While there are no concrete plans to sell the company at this time, the share price of Metro Bancorp is priced as though there is no possibility of a take-over. The shares are trading at a forward PE of 15.5 - below the multiple of the S&P 500. The company is also trading at only 1.3x book value. As shown below in a slide from PL Capital's Value Investing Conference presentation, this is below both the current average price to book value for banks under $5 billion and well below the average P/TBV since 1993.

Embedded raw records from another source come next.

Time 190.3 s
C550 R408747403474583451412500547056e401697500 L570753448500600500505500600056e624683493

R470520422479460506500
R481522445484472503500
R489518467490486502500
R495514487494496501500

At this point, the company cannot simply ignore these shareholders if they do not pursue a sale. The current management must prove why they will achieve better results by staying independent. All three letters focused on high expenses so at the very least, the company would probably pursue meaningful cost cuts. These should improve earnings in the future if they do stay independent and the rosy outlook that management will need to illustrate should attract new shareholders and bring higher share prices.
If the board of directors are following their fiduciary duty, these letters sent from holders of roughly 20% of shares outstanding should compel them to take steps to explore a sale. This potential for a sale is not reflected in shares at current prices.
As both PL Capital and Clover Partners point out, a reasonable expectation for a buyout offer is approaching $30 per share - a 30%+ increase over current prices. Even if the company is not immediately put up for sale, the outlook for the company is reasonably good with continued increases in profits and growth in book value in addition to any cost savings which management would need to make to pacify these shareholders. This presents a very good investment opportunity with multiple paths to strong shareholder returns.